The author recounts her encounter with a devadasi
The story goes back to the time when I was in Vrindaban, living in the city of Gods, among pimps and prostitutes. And a few good men and women.
I would sit in front of a temple atop a hillock and gaze at the serpentine lanes below, chock-a-block with people every evening.
During my stay I had seen only one devadasi, although I had heard a lot about them.
She was a dancer at the Rangaji Temple. What fascinated me most about her was her colourful ghagra that billowed out like an umbrella. I often used to watch her dance and also found her looking up at me.
Though we did not speak, I soon realised that silence had drawn us closer. It was as if we were friends.
Whenever the idol of Ranganath was brought out for parikrama around the town, the devadasi, dressed in her best, used to venture out of her quarters. In her intricately designed ghagra, she looked like a peacock which preens to show off its plumes.
She was not young, though. The fire of youth had gone out of her body — her breasts had drooped and her neatly tied hair had taken the colour of a worn out copper vessel.
But there was a spring in her step and she was still a graceful dancer. I would watch her dance during the parikramas of the idol and she would lead the way with a magnificent performance.
One day, I followed her to Amrakunj on the Rangaji Temple premises. She sat there on a slab of stone. The moment she saw me, she threw one question after the other at me. Needless to say, I was taken aback.
“Who are you? Where are you from?
“How did you become a widow in such a young age?”
“Why are those boys following you?...
I looked back and saw them. They were always there, wherever I went to collect data for my writings. They probably thought I was another widow deserted by her family and therefore, an easy pick.

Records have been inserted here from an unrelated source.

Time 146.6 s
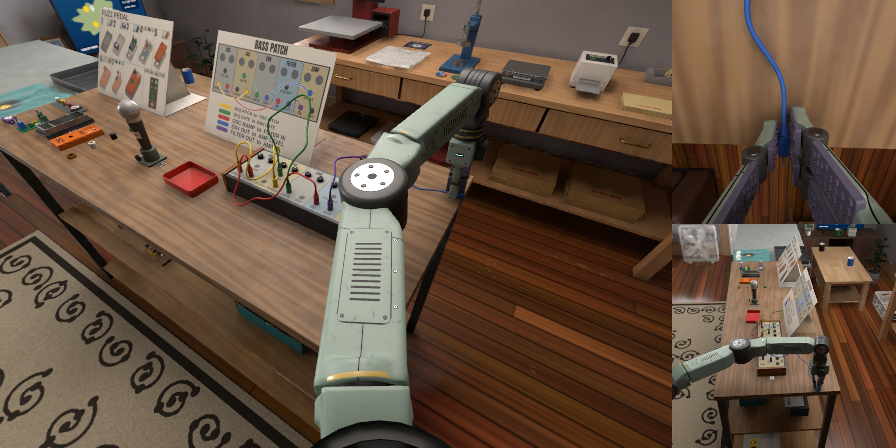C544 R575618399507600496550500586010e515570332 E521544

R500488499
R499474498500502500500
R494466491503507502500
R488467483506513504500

Later on, things came to such a pass that I had to ask my teacher, late Upendra Chandra Lejkharu, to accompany me on my data-collection trips.
That day I did not reply to a single question. But later on, the devadasi and I grew very fond of each other.
“Nowadays, people have erased the difference between devadasis and prostitutes. It was not like this earlier,” she told me one day.
I was stunned. Assam was, perhaps, the only place where a devadasi was given the royal crown. Looking at me with her kajal-rimmed eyes, the devadasi gave a yelp of surprise.
“What? A devadasi had worn the crown and ruled a kingdom?”
I told her that not only that, the Ahom kingdom had even issued coins in the name of queen Phuleswari. And that she used to move around her kingdom on the biggest and tallest elephants.
Eyes wide open in astonishment, she had looked at me for some time and then tittered in amusement. “The biggest elephant?”